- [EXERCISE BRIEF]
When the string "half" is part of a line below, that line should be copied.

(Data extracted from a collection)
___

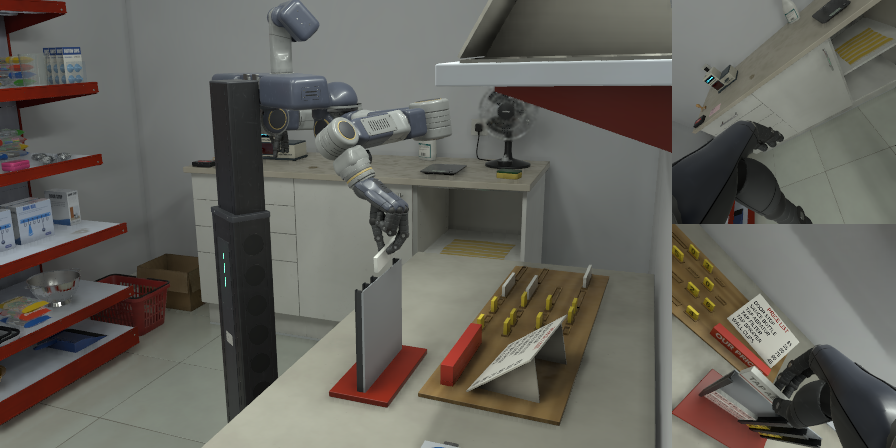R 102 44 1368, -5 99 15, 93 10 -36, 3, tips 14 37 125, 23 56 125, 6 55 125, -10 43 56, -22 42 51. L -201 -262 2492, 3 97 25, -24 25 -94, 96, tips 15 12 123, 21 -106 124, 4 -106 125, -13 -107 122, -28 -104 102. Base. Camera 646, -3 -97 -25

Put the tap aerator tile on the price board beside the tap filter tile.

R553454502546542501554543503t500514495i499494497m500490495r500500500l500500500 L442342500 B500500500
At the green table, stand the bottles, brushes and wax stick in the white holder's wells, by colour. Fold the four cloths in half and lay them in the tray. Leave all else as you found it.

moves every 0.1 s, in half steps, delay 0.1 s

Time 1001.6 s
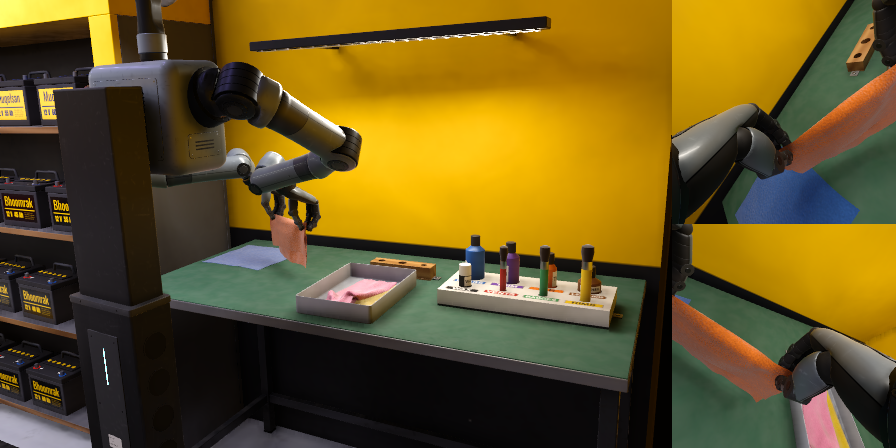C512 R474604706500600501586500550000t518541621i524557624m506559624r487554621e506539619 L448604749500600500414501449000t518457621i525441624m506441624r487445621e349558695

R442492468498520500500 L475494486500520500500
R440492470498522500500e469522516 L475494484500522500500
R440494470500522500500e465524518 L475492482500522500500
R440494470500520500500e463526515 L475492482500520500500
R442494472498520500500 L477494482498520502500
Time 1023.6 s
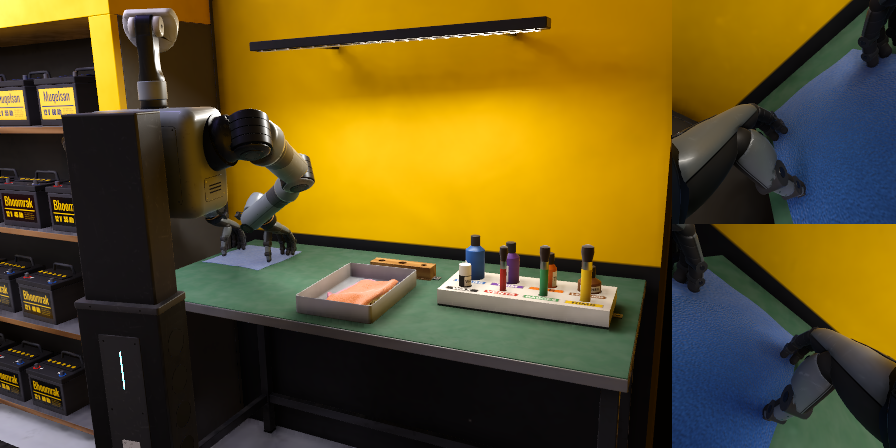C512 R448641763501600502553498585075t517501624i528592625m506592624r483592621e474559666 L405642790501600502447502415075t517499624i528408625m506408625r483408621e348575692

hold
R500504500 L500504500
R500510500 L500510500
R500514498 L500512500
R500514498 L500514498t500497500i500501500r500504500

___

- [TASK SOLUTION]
At the green table, stand the bottles, brushes and wax stick in the white holder's wells, by colour. Fold the four cloths in half and lay them in the tray. Leave all else as you found it.
moves every 0.1 s, in half steps, delay 0.1 s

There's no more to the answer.